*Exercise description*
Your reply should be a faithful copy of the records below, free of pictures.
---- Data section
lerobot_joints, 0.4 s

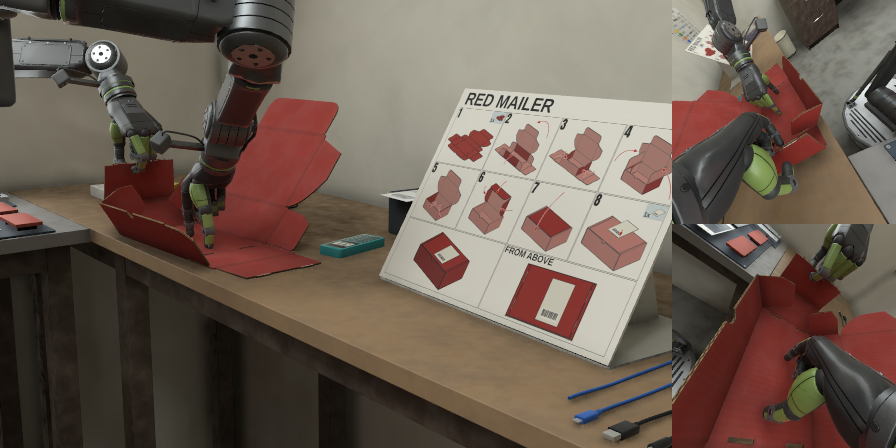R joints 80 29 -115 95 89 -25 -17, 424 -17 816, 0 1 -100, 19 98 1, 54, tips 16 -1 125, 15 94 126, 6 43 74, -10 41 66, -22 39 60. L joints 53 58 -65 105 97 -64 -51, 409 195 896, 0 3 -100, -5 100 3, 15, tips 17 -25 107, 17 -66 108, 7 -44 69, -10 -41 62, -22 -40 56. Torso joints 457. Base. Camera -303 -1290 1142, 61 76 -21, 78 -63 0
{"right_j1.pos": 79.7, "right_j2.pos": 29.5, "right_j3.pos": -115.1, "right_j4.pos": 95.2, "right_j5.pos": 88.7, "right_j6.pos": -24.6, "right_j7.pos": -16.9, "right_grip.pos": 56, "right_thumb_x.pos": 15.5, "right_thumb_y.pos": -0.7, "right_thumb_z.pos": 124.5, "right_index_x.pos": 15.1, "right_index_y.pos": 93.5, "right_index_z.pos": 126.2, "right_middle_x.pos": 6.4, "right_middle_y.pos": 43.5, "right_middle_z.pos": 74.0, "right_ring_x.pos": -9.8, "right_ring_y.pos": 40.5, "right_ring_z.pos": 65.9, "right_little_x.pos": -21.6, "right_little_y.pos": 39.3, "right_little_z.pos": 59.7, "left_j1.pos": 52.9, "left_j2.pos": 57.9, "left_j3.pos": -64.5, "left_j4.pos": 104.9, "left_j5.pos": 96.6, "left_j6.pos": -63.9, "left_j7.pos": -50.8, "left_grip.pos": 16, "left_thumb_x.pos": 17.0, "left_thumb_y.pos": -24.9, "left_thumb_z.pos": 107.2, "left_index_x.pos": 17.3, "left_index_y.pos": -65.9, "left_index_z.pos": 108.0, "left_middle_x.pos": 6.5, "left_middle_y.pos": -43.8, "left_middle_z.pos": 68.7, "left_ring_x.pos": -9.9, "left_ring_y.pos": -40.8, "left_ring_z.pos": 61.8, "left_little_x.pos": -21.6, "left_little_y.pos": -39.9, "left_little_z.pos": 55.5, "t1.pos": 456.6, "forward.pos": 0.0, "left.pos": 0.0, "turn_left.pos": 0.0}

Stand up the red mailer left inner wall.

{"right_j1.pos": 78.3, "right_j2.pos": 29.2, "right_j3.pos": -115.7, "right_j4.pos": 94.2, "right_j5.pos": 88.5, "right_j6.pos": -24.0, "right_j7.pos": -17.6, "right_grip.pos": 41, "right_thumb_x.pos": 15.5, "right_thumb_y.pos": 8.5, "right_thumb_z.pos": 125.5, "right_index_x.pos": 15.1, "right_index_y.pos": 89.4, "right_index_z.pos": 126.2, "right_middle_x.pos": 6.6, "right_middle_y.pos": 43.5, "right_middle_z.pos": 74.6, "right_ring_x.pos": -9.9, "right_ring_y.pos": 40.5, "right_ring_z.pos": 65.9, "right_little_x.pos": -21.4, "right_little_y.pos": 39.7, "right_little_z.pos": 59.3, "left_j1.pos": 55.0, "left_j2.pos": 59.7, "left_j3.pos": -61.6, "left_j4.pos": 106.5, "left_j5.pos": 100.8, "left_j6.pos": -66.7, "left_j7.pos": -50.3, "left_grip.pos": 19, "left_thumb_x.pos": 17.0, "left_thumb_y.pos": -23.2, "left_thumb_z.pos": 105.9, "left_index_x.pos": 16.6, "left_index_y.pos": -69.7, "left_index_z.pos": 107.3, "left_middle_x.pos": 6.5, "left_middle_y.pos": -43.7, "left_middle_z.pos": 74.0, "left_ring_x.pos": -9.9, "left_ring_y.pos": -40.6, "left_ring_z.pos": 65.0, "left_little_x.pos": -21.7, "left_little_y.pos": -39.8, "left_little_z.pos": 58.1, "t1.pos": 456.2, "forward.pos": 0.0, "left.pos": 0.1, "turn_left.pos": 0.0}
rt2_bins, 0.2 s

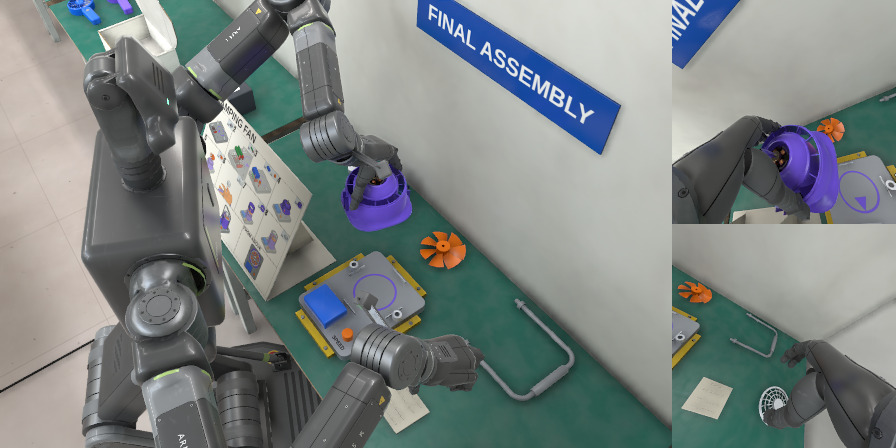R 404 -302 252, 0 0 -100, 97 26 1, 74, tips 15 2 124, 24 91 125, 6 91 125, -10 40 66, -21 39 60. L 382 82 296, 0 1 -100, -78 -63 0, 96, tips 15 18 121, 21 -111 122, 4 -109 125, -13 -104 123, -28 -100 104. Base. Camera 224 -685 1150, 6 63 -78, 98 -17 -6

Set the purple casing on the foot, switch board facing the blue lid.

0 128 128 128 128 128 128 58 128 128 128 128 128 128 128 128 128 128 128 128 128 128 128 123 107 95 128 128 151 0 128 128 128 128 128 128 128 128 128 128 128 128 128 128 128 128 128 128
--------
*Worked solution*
lerobot_joints, 0.4 s

R joints 80 29 -115 95 89 -25 -17, 424 -17 816, 0 1 -100, 19 98 1, 54, tips 16 -1 125, 15 94 126, 6 43 74, -10 41 66, -22 39 60. L joints 53 58 -65 105 97 -64 -51, 409 195 896, 0 3 -100, -5 100 3, 15, tips 17 -25 107, 17 -66 108, 7 -44 69, -10 -41 62, -22 -40 56. Torso joints 457. Base. Camera -303 -1290 1142, 61 76 -21, 78 -63 0
{"right_j1.pos": 79.7, "right_j2.pos": 29.5, "right_j3.pos": -115.1, "right_j4.pos": 95.2, "right_j5.pos": 88.7, "right_j6.pos": -24.6, "right_j7.pos": -16.9, "right_grip.pos": 56, "right_thumb_x.pos": 15.5, "right_thumb_y.pos": -0.7, "right_thumb_z.pos": 124.5, "right_index_x.pos": 15.1, "right_index_y.pos": 93.5, "right_index_z.pos": 126.2, "right_middle_x.pos": 6.4, "right_middle_y.pos": 43.5, "right_middle_z.pos": 74.0, "right_ring_x.pos": -9.8, "right_ring_y.pos": 40.5, "right_ring_z.pos": 65.9, "right_little_x.pos": -21.6, "right_little_y.pos": 39.3, "right_little_z.pos": 59.7, "left_j1.pos": 52.9, "left_j2.pos": 57.9, "left_j3.pos": -64.5, "left_j4.pos": 104.9, "left_j5.pos": 96.6, "left_j6.pos": -63.9, "left_j7.pos": -50.8, "left_grip.pos": 16, "left_thumb_x.pos": 17.0, "left_thumb_y.pos": -24.9, "left_thumb_z.pos": 107.2, "left_index_x.pos": 17.3, "left_index_y.pos": -65.9, "left_index_z.pos": 108.0, "left_middle_x.pos": 6.5, "left_middle_y.pos": -43.8, "left_middle_z.pos": 68.7, "left_ring_x.pos": -9.9, "left_ring_y.pos": -40.8, "left_ring_z.pos": 61.8, "left_little_x.pos": -21.6, "left_little_y.pos": -39.9, "left_little_z.pos": 55.5, "t1.pos": 456.6, "forward.pos": 0.0, "left.pos": 0.0, "turn_left.pos": 0.0}

Stand up the red mailer left inner wall.

{"right_j1.pos": 78.3, "right_j2.pos": 29.2, "right_j3.pos": -115.7, "right_j4.pos": 94.2, "right_j5.pos": 88.5, "right_j6.pos": -24.0, "right_j7.pos": -17.6, "right_grip.pos": 41, "right_thumb_x.pos": 15.5, "right_thumb_y.pos": 8.5, "right_thumb_z.pos": 125.5, "right_index_x.pos": 15.1, "right_index_y.pos": 89.4, "right_index_z.pos": 126.2, "right_middle_x.pos": 6.6, "right_middle_y.pos": 43.5, "right_middle_z.pos": 74.6, "right_ring_x.pos": -9.9, "right_ring_y.pos": 40.5, "right_ring_z.pos": 65.9, "right_little_x.pos": -21.4, "right_little_y.pos": 39.7, "right_little_z.pos": 59.3, "left_j1.pos": 55.0, "left_j2.pos": 59.7, "left_j3.pos": -61.6, "left_j4.pos": 106.5, "left_j5.pos": 100.8, "left_j6.pos": -66.7, "left_j7.pos": -50.3, "left_grip.pos": 19, "left_thumb_x.pos": 17.0, "left_thumb_y.pos": -23.2, "left_thumb_z.pos": 105.9, "left_index_x.pos": 16.6, "left_index_y.pos": -69.7, "left_index_z.pos": 107.3, "left_middle_x.pos": 6.5, "left_middle_y.pos": -43.7, "left_middle_z.pos": 74.0, "left_ring_x.pos": -9.9, "left_ring_y.pos": -40.6, "left_ring_z.pos": 65.0, "left_little_x.pos": -21.7, "left_little_y.pos": -39.8, "left_little_z.pos": 58.1, "t1.pos": 456.2, "forward.pos": 0.0, "left.pos": 0.1, "turn_left.pos": 0.0}
rt2_bins, 0.2 s

R 404 -302 252, 0 0 -100, 97 26 1, 74, tips 15 2 124, 24 91 125, 6 91 125, -10 40 66, -21 39 60. L 382 82 296, 0 1 -100, -78 -63 0, 96, tips 15 18 121, 21 -111 122, 4 -109 125, -13 -104 123, -28 -100 104. Base. Camera 224 -685 1150, 6 63 -78, 98 -17 -6

Set the purple casing on the foot, switch board facing the blue lid.

0 128 128 128 128 128 128 58 128 128 128 128 128 128 128 128 128 128 128 128 128 128 128 123 107 95 128 128 151 0 128 128 128 128 128 128 128 128 128 128 128 128 128 128 128 128 128 128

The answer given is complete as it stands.